Existe una tentación extremadamente sutil y peligrosa de confundir la paz con la simple ausencia de guerra, como estar tentados de confundir la salud con la ausencia de enfermedad, o la libertad con el no estar preso. La terminología es a veces engañosa. Por ejemplo, la expresión coexistencia pacífica significa ausencia de guerra y no verdadera paz.
No hay que confundir la belleza con ser hermosa. Ser hermosa es un juicio humano. La belleza es todo. La diferencia lo es todo.
Estar enamorado es más que estar en un estado de anestesia perceptual: confundir a una joven normal con una diosa.
Al confundir las opciones sobre acciones con la propiedad, las empresas confunden trampas con sustancias.
La locura de confundir una paradoja con un descubrimiento, una metáfora con una prueba, un torrente de verborrea con un manantial de verdades fundamentales, y uno mismo con un oráculo, es innata en nosotros.
No hay que confundir la religión con Dios, ni la tecnología con la ciencia. La religión está relacionada con Dios, como la tecnología con la ciencia. Tanto la conducta religiosa como la búsqueda tecnológica pueden conducir a la humanidad por el mal, pero ambos también pueden generar un gran bien.
Muchas personas cometen el error de confundir la información con el conocimiento. No son la misma cosa. El conocimiento implica la interpretación de la información. El conocimiento implica escuchar.
Un Dios implanta en la mortalidad la culpa cuando quiere, totalmente para confundir a una persona.
Tengo cuidado de no confundir excelencia con la perfección. Excelencia puedo alcanzarla, la perfección es asunto de Dios.

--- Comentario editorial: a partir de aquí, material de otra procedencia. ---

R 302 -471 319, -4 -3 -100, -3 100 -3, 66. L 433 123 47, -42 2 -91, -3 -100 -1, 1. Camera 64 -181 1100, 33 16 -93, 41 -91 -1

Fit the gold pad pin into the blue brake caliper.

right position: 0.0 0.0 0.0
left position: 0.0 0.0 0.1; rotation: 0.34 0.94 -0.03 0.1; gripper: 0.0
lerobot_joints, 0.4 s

Su intelecto se puede confundir, pero sus emociones nunca mentir.
No hay que confundir la fama con el éxito. Madonna es uno, Helen Keller es el otro.
Creo que la gente suele confundir el éxito con la fama y el estrellato.

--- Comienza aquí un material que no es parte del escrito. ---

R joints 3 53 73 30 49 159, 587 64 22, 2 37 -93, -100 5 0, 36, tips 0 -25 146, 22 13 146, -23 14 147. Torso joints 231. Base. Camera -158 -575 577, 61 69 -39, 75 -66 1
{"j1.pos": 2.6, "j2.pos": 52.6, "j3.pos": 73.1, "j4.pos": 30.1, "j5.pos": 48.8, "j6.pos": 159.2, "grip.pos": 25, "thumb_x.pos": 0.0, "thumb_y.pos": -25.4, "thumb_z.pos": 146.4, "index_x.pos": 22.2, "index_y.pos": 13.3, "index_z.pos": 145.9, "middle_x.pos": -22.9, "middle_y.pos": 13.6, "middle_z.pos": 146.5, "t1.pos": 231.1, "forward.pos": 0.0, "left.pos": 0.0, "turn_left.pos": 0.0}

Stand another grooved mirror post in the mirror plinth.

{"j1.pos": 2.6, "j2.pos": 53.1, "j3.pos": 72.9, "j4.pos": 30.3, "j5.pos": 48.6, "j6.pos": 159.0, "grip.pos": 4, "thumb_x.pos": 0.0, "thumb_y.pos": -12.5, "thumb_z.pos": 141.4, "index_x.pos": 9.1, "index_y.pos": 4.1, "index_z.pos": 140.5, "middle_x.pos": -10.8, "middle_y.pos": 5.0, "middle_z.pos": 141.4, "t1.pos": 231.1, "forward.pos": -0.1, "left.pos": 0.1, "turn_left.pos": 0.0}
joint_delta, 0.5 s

Los niños aman y quieren ser amados y prefieren mucho más la alegría del logro que el fracaso o el odio. No se debe confundir a un niño por su síntoma.
Un visitante de Marte podría confundir fácilmente a las naciones civilizadas, ya que tienen los mejores instrumentos de guerra.

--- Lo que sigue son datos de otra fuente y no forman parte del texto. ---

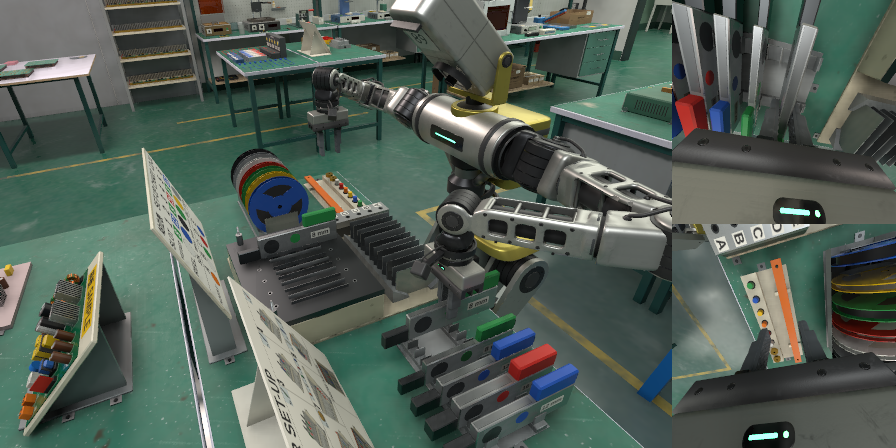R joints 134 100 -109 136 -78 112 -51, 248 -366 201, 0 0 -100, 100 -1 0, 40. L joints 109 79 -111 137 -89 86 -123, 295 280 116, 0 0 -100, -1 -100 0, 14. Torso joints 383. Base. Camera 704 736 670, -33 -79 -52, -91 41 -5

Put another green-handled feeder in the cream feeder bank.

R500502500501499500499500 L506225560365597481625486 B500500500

Las hormigas son tan parecidas a los seres humanos que resulta una vergüenza. Ellos cultivan hongos, aumentan los pulgones como ganado, lanzan ejércitos a la guerra, usan aerosoles químicos para alarmar y confundir a los enemigos, capturan esclavos, participan en el trabajo infantil y en el intercambio constante de información. Hacen todo esto sin ver televisión.
A veces las palabras pueden usarse para confundir, pero le corresponde a los profesionales del estudio del lenguaje usarlas para bien y no para mal. Es como el fuego: puede calentar tu casa o quemarla.
Tendemos a confundir la música con el objeto físico.
No se puede confundir la claridad del propósito de Bush. Él cree en la historia de la libertad y la oportunidad que hace que sus seguidores sientan que no solo están marcando sus días, sino que forman parte de algo más grande que ellos mismos.
No es extraño... confundir el cambio con el progreso.
Los hombres tienden a confundir la intensidad de su sentimiento por la fuerza de su argumento. La mente climatizada resiente el toque frío y el escrutinio implacable de la lógica.
Siempre desconcertar, confundir y sorprender al enemigo, si es posible.
La tentación constante de la vida es confundir los sueños con la realidad. La derrota definitiva de la vida llega cuando los sueños se rinden ante la realidad.
A medida que las sociedades se vuelven decadentes, el lenguaje también lo hace. Las palabras se usan para disimular, no para iluminar la acción: para liberar una ciudad destruyéndola. Las palabras son para confundir, para que al momento de las elecciones la gente vote solemnemente en contra de sus propios intereses.
La Primera Guerra Mundial estalló con una violencia elemental, y con tantos recursos para dirigir o confundir a la opinión pública, que no había tiempo para la reflexión y la consideración.
Aún no entiendo cómo una buena amistad puede hacer confundir el corazón indefenso que comenzó a sentir amor y a recibir desprecio.
Nunca hay que confundir el conocimiento con la sabiduría. El primero nos ayuda a ganarnos la vida; la sabiduría nos ayuda a vivir.